Long-term capital gains on shares and mutual funds in excess of ₹1 lakh a year is taxable. Dividends, interest and short-term capital gains are added to income and taxed at the marginal rate applicable to the tax payer. So far, taxpayers had been required to compute and declare capital gains, dividend income and interest earned along with any other untaxed income while filing tax returns.

‘Investors will Need to be Cautious’
There was no cross-referencing of this information, which resulted in under reporting and tax evasion. In exceptional cases, the tax department used to ask Sebi for data on select individuals. But this was mostly confined to large transactions where the tax department felt the market entities had understated their gains.

In the case of individuals, only highly suspect filings used to be taken up for further scrutiny, say tax experts.

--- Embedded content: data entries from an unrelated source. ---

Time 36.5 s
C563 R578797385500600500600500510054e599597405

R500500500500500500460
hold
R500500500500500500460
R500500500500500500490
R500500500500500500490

Last year, the IT department had signed a data-sharing agreement with Sebi to access details of transactions by traders, particularly those red flagged by the regulator. “The tax department can now verify the income reported in tax returns with this data and issue notice in case of discrepancies,” said Sumit Mangal, partner, L&L Partners. “The tax department can also track cases where investors generated substantial returns in the IPO (initial public offer) frenzy but did not report such gains in their tax returns.”

Stock market investors will have to be cautious about capital gains reported in their name, said Dhaval Jariwala, partner, PNDJ & Associates, a tax consultancy firm.